Wednesday, October 31, 2012

Momentary states of madness

Today was another happy day under my sky. The main culprit in the singing occurred in the class I was telling you about yesterday, came after me on the hallway and apologized for his deed and blamed his action on a "momentary state of madness". Later on we had the class together and he asked me nicely if he could answer at the lesson. After grading others, he asked if he could hope at a five today five his answers, as to balance a bit the 2 taken yesterday. And that concluded the problems between us.
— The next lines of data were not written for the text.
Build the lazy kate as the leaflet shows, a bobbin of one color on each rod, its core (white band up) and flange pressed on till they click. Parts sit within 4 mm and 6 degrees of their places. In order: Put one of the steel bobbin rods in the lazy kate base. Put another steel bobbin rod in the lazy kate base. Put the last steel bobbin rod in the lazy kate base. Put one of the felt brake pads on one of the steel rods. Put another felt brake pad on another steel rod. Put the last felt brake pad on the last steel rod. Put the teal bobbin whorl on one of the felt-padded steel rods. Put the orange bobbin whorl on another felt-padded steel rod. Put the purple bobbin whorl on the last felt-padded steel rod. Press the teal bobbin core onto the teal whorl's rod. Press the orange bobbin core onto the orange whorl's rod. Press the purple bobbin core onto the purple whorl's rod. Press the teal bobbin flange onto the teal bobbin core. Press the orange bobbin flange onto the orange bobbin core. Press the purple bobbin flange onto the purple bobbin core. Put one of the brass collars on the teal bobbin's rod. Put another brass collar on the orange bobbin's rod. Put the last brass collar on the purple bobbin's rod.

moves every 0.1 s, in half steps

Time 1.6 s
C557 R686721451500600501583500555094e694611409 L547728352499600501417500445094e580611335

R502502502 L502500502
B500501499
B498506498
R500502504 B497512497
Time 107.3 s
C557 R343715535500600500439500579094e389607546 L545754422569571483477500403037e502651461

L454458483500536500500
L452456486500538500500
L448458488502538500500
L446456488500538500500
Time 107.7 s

Talking about "momentary states of madness" reminded me of a feeling I had today. A friend I went out, began explaining to me why she didn't join me to a recent party. She mentioned a jealousy fit she threw her husband that night because of a Facebook page she discovered on his laptop. She told me the whole story of her creative mind working up an entire love story between that woman on the Facebook page and her husband. Now, thinking in retrospective she knew perfectly well that she didn't have a real reason to imagine all that, that she should have thought at a reasonable explanation for that page because her husband had been the most faithful partner for the last eight years. Hearing her telling me the whole story, reminded me of similar moments I had. I know that generally I and most of women behave like reasonable beings but one in a while we seem to lose our minds. I think it's a flaw in our making. I remember once I dumped my boyfriend, who cared a lot for me and was a perfect partner, because I didn't like how we looked together and imagined people were looking strangely at us.When we happen to cross paths, I still see in his eyes that he considers me a bit mad.